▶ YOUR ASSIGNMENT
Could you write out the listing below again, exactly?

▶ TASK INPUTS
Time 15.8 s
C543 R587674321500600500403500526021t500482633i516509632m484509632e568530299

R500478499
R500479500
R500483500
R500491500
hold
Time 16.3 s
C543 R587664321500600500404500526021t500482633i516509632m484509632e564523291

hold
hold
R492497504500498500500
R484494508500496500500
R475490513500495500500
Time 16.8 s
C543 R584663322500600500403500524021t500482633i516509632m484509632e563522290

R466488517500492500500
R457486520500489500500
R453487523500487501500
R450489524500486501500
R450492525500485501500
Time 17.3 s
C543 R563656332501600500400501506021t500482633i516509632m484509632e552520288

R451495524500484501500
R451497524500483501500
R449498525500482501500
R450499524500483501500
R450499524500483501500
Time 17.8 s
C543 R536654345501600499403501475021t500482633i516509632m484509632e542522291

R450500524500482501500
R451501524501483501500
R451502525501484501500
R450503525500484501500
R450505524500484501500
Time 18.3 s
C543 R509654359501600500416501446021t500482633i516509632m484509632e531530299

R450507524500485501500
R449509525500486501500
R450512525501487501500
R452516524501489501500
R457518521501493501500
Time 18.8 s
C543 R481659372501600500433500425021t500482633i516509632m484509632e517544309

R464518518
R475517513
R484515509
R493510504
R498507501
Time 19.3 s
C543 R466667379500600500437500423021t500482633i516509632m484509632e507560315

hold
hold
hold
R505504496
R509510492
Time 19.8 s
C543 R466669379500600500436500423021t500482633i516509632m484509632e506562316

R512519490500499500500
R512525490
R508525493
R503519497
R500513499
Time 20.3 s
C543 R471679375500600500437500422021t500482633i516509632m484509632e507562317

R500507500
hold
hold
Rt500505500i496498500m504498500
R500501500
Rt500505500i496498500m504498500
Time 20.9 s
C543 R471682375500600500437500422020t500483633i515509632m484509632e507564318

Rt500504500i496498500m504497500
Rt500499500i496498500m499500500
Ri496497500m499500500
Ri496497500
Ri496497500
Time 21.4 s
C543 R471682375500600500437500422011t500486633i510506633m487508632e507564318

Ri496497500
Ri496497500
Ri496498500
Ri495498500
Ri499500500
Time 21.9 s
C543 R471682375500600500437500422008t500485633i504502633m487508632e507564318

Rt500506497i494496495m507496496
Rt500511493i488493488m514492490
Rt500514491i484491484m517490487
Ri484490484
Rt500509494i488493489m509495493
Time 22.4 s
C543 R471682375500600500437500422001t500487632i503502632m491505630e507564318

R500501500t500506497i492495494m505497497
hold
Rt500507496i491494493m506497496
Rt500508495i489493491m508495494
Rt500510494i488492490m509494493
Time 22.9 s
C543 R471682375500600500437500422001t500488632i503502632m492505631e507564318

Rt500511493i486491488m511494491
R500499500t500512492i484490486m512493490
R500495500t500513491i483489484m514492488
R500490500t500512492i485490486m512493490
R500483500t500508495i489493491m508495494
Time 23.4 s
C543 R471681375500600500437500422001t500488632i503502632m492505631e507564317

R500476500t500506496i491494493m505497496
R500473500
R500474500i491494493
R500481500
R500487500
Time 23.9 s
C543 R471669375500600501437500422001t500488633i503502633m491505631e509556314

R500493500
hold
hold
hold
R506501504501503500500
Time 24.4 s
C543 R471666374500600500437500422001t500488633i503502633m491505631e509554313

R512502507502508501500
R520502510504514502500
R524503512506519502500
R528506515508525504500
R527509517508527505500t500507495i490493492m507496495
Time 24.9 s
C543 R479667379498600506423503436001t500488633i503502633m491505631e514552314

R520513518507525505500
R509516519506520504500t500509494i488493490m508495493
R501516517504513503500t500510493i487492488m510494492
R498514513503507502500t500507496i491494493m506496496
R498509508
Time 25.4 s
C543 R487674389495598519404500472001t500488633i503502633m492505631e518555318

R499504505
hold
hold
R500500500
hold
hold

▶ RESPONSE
Time 15.8 s
C543 R587674321500600500403500526021t500482633i516509632m484509632e568530299

R500478499
R500479500
R500483500
R500491500
hold
Time 16.3 s
C543 R587664321500600500404500526021t500482633i516509632m484509632e564523291

hold
hold
R492497504500498500500
R484494508500496500500
R475490513500495500500
Time 16.8 s
C543 R584663322500600500403500524021t500482633i516509632m484509632e563522290

R466488517500492500500
R457486520500489500500
R453487523500487501500
R450489524500486501500
R450492525500485501500
Time 17.3 s
C543 R563656332501600500400501506021t500482633i516509632m484509632e552520288

R451495524500484501500
R451497524500483501500
R449498525500482501500
R450499524500483501500
R450499524500483501500
Time 17.8 s
C543 R536654345501600499403501475021t500482633i516509632m484509632e542522291

R450500524500482501500
R451501524501483501500
R451502525501484501500
R450503525500484501500
R450505524500484501500
Time 18.3 s
C543 R509654359501600500416501446021t500482633i516509632m484509632e531530299

R450507524500485501500
R449509525500486501500
R450512525501487501500
R452516524501489501500
R457518521501493501500
Time 18.8 s
C543 R481659372501600500433500425021t500482633i516509632m484509632e517544309

R464518518
R475517513
R484515509
R493510504
R498507501
Time 19.3 s
C543 R466667379500600500437500423021t500482633i516509632m484509632e507560315

hold
hold
hold
R505504496
R509510492
Time 19.8 s
C543 R466669379500600500436500423021t500482633i516509632m484509632e506562316

R512519490500499500500
R512525490
R508525493
R503519497
R500513499
Time 20.3 s
C543 R471679375500600500437500422021t500482633i516509632m484509632e507562317

R500507500
hold
hold
Rt500505500i496498500m504498500
R500501500
Rt500505500i496498500m504498500
Time 20.9 s
C543 R471682375500600500437500422020t500483633i515509632m484509632e507564318

Rt500504500i496498500m504497500
Rt500499500i496498500m499500500
Ri496497500m499500500
Ri496497500
Ri496497500
Time 21.4 s
C543 R471682375500600500437500422011t500486633i510506633m487508632e507564318

Ri496497500
Ri496497500
Ri496498500
Ri495498500
Ri499500500
Time 21.9 s
C543 R471682375500600500437500422008t500485633i504502633m487508632e507564318

Rt500506497i494496495m507496496
Rt500511493i488493488m514492490
Rt500514491i484491484m517490487
Ri484490484
Rt500509494i488493489m509495493
Time 22.4 s
C543 R471682375500600500437500422001t500487632i503502632m491505630e507564318

R500501500t500506497i492495494m505497497
hold
Rt500507496i491494493m506497496
Rt500508495i489493491m508495494
Rt500510494i488492490m509494493
Time 22.9 s
C543 R471682375500600500437500422001t500488632i503502632m492505631e507564318

Rt500511493i486491488m511494491
R500499500t500512492i484490486m512493490
R500495500t500513491i483489484m514492488
R500490500t500512492i485490486m512493490
R500483500t500508495i489493491m508495494
Time 23.4 s
C543 R471681375500600500437500422001t500488632i503502632m492505631e507564317

R500476500t500506496i491494493m505497496
R500473500
R500474500i491494493
R500481500
R500487500
Time 23.9 s
C543 R471669375500600501437500422001t500488633i503502633m491505631e509556314

R500493500
hold
hold
hold
R506501504501503500500
Time 24.4 s
C543 R471666374500600500437500422001t500488633i503502633m491505631e509554313

R512502507502508501500
R520502510504514502500
R524503512506519502500
R528506515508525504500
R527509517508527505500t500507495i490493492m507496495
Time 24.9 s
C543 R479667379498600506423503436001t500488633i503502633m491505631e514552314

R520513518507525505500
R509516519506520504500t500509494i488493490m508495493
R501516517504513503500t500510493i487492488m510494492
R498514513503507502500t500507496i491494493m506496496
R498509508
Time 25.4 s
C543 R487674389495598519404500472001t500488633i503502633m492505631e518555318

R499504505
hold
hold
R500500500
hold
hold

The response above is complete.